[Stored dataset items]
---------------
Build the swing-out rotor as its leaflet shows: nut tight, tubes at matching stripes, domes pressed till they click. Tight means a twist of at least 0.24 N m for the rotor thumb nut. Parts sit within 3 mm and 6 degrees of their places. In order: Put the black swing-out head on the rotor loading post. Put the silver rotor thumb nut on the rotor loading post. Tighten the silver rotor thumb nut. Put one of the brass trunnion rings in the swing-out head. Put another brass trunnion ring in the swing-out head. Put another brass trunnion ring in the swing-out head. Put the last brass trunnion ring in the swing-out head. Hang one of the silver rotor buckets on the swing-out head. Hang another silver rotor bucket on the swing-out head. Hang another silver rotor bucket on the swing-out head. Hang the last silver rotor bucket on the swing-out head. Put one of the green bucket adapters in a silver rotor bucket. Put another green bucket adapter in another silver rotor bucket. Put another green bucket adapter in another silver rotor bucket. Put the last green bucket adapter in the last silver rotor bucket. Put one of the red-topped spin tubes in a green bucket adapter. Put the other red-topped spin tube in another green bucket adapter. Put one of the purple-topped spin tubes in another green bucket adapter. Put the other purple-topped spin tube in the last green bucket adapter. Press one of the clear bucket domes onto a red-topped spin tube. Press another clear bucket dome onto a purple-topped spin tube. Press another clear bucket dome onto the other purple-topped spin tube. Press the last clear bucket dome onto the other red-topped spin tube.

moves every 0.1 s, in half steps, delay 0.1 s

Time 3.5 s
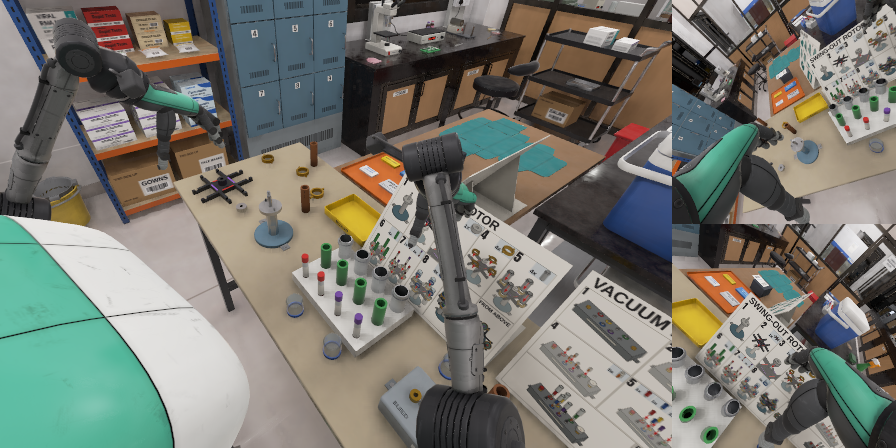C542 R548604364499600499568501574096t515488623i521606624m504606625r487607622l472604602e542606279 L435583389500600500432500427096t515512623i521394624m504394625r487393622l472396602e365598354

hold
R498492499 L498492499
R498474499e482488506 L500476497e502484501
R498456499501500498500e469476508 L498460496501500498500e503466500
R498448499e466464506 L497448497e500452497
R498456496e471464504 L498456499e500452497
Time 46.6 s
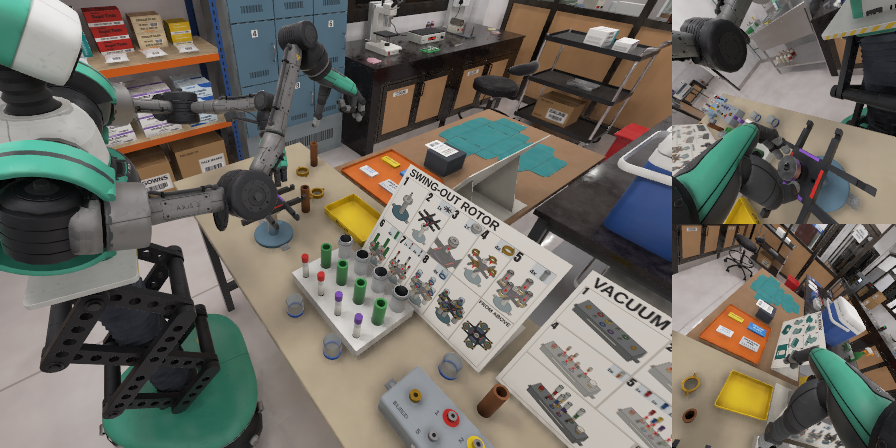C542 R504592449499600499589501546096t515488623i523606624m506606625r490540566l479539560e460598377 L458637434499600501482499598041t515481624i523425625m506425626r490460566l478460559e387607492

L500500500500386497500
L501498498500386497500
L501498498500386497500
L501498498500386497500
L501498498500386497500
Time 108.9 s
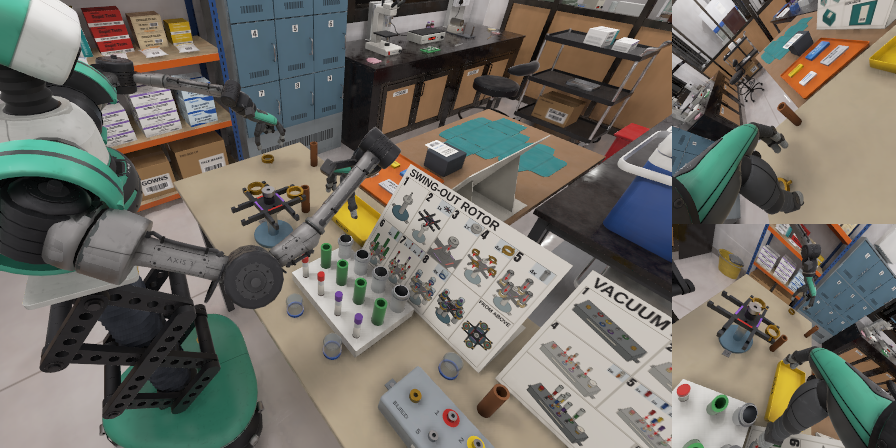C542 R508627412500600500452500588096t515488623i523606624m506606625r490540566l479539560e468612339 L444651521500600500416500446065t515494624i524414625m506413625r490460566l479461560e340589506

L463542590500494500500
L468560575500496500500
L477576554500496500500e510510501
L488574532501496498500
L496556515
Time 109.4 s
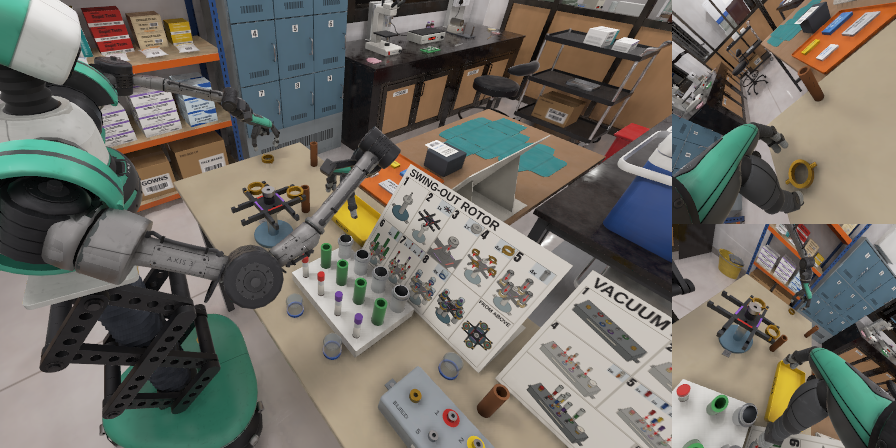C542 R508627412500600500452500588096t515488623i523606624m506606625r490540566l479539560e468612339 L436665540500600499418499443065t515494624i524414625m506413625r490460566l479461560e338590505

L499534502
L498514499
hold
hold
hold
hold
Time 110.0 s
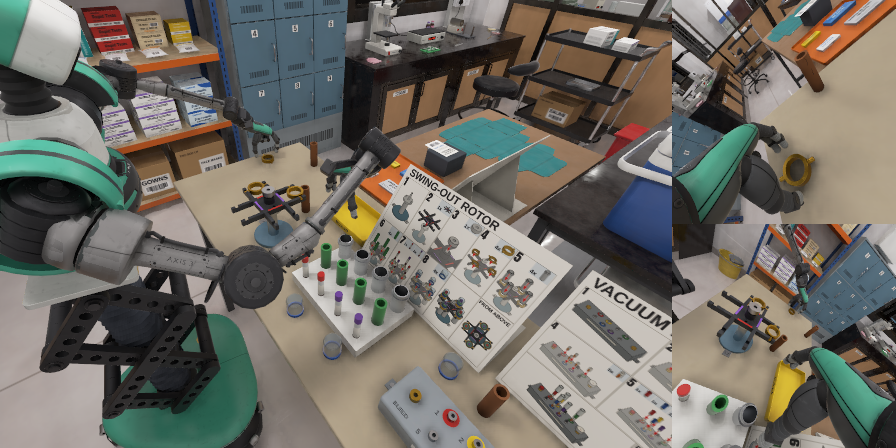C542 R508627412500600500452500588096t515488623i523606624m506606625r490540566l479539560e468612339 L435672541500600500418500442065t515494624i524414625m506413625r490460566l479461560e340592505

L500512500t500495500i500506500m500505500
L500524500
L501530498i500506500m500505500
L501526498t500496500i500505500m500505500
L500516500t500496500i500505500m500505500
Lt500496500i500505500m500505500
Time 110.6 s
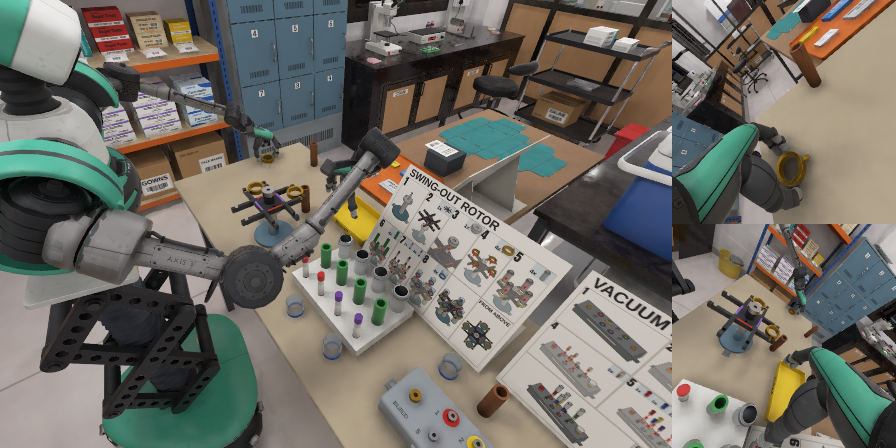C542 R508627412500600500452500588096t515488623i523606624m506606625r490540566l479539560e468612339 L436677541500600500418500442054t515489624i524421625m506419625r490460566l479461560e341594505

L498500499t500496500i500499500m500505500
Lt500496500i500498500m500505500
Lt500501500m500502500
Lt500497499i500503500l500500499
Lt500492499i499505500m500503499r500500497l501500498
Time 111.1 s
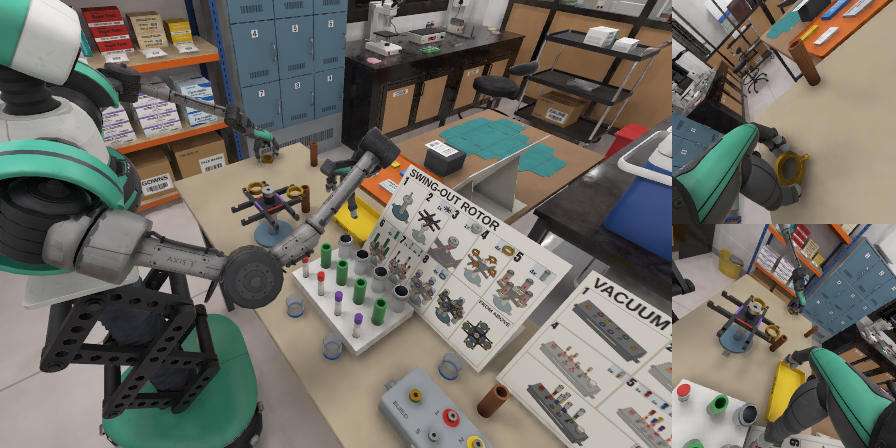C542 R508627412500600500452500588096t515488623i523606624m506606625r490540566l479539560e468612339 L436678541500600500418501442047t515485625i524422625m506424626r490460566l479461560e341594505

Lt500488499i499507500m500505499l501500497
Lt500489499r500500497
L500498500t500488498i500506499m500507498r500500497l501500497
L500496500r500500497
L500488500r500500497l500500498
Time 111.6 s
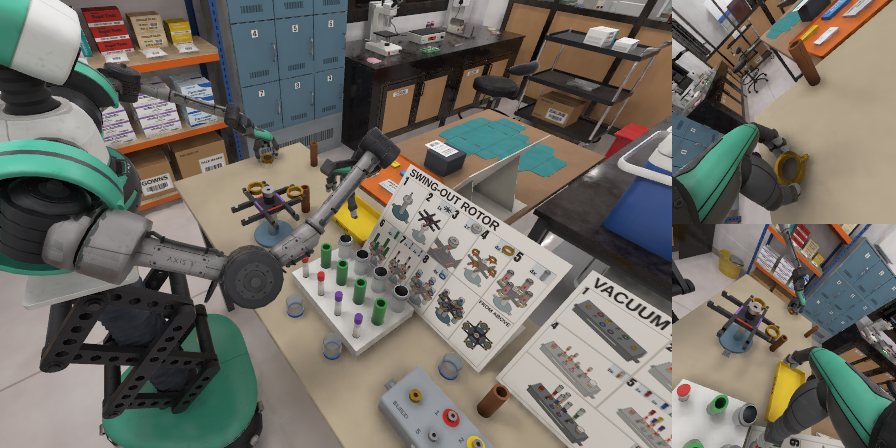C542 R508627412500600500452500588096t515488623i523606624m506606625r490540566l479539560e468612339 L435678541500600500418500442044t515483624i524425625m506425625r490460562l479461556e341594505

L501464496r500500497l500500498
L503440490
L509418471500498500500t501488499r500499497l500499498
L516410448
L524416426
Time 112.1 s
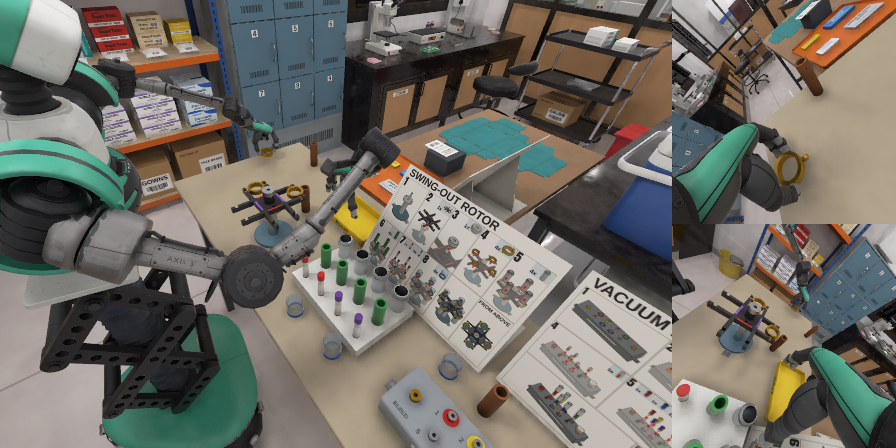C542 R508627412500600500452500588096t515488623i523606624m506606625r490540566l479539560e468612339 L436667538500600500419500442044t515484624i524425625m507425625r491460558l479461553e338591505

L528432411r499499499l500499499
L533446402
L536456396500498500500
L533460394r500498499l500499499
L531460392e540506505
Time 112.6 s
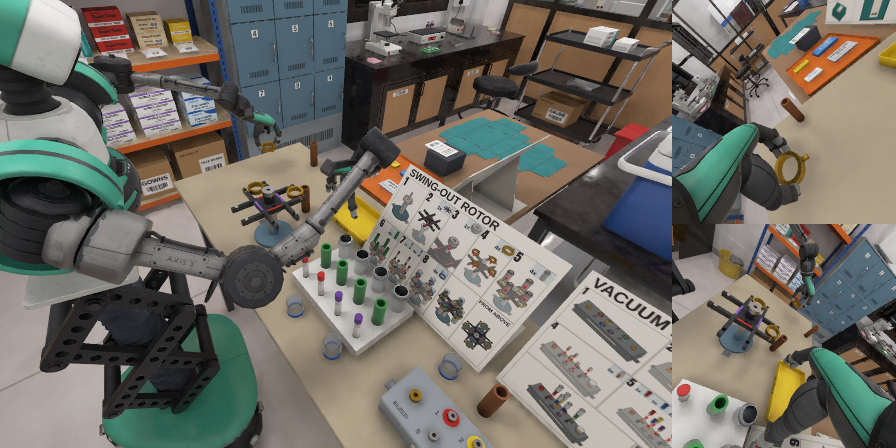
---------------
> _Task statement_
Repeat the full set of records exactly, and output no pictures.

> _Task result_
Build the swing-out rotor as its leaflet shows: nut tight, tubes at matching stripes, domes pressed till they click. Tight means a twist of at least 0.24 N m for the rotor thumb nut. Parts sit within 3 mm and 6 degrees of their places. In order: Put the black swing-out head on the rotor loading post. Put the silver rotor thumb nut on the rotor loading post. Tighten the silver rotor thumb nut. Put one of the brass trunnion rings in the swing-out head. Put another brass trunnion ring in the swing-out head. Put another brass trunnion ring in the swing-out head. Put the last brass trunnion ring in the swing-out head. Hang one of the silver rotor buckets on the swing-out head. Hang another silver rotor bucket on the swing-out head. Hang another silver rotor bucket on the swing-out head. Hang the last silver rotor bucket on the swing-out head. Put one of the green bucket adapters in a silver rotor bucket. Put another green bucket adapter in another silver rotor bucket. Put another green bucket adapter in another silver rotor bucket. Put the last green bucket adapter in the last silver rotor bucket. Put one of the red-topped spin tubes in a green bucket adapter. Put the other red-topped spin tube in another green bucket adapter. Put one of the purple-topped spin tubes in another green bucket adapter. Put the other purple-topped spin tube in the last green bucket adapter. Press one of the clear bucket domes onto a red-topped spin tube. Press another clear bucket dome onto a purple-topped spin tube. Press another clear bucket dome onto the other purple-topped spin tube. Press the last clear bucket dome onto the other red-topped spin tube.

moves every 0.1 s, in half steps, delay 0.1 s

Time 3.5 s
C542 R548604364499600499568501574096t515488623i521606624m504606625r487607622l472604602e542606279 L435583389500600500432500427096t515512623i521394624m504394625r487393622l472396602e365598354

hold
R498492499 L498492499
R498474499e482488506 L500476497e502484501
R498456499501500498500e469476508 L498460496501500498500e503466500
R498448499e466464506 L497448497e500452497
R498456496e471464504 L498456499e500452497
Time 46.6 s
C542 R504592449499600499589501546096t515488623i523606624m506606625r490540566l479539560e460598377 L458637434499600501482499598041t515481624i523425625m506425626r490460566l478460559e387607492

L500500500500386497500
L501498498500386497500
L501498498500386497500
L501498498500386497500
L501498498500386497500
Time 108.9 s
C542 R508627412500600500452500588096t515488623i523606624m506606625r490540566l479539560e468612339 L444651521500600500416500446065t515494624i524414625m506413625r490460566l479461560e340589506

L463542590500494500500
L468560575500496500500
L477576554500496500500e510510501
L488574532501496498500
L496556515
Time 109.4 s
C542 R508627412500600500452500588096t515488623i523606624m506606625r490540566l479539560e468612339 L436665540500600499418499443065t515494624i524414625m506413625r490460566l479461560e338590505

L499534502
L498514499
hold
hold
hold
hold
Time 110.0 s
C542 R508627412500600500452500588096t515488623i523606624m506606625r490540566l479539560e468612339 L435672541500600500418500442065t515494624i524414625m506413625r490460566l479461560e340592505

L500512500t500495500i500506500m500505500
L500524500
L501530498i500506500m500505500
L501526498t500496500i500505500m500505500
L500516500t500496500i500505500m500505500
Lt500496500i500505500m500505500
Time 110.6 s
C542 R508627412500600500452500588096t515488623i523606624m506606625r490540566l479539560e468612339 L436677541500600500418500442054t515489624i524421625m506419625r490460566l479461560e341594505

L498500499t500496500i500499500m500505500
Lt500496500i500498500m500505500
Lt500501500m500502500
Lt500497499i500503500l500500499
Lt500492499i499505500m500503499r500500497l501500498
Time 111.1 s
C542 R508627412500600500452500588096t515488623i523606624m506606625r490540566l479539560e468612339 L436678541500600500418501442047t515485625i524422625m506424626r490460566l479461560e341594505

Lt500488499i499507500m500505499l501500497
Lt500489499r500500497
L500498500t500488498i500506499m500507498r500500497l501500497
L500496500r500500497
L500488500r500500497l500500498
Time 111.6 s
C542 R508627412500600500452500588096t515488623i523606624m506606625r490540566l479539560e468612339 L435678541500600500418500442044t515483624i524425625m506425625r490460562l479461556e341594505

L501464496r500500497l500500498
L503440490
L509418471500498500500t501488499r500499497l500499498
L516410448
L524416426
Time 112.1 s
C542 R508627412500600500452500588096t515488623i523606624m506606625r490540566l479539560e468612339 L436667538500600500419500442044t515484624i524425625m507425625r491460558l479461553e338591505

L528432411r499499499l500499499
L533446402
L536456396500498500500
L533460394r500498499l500499499
L531460392e540506505
Time 112.6 s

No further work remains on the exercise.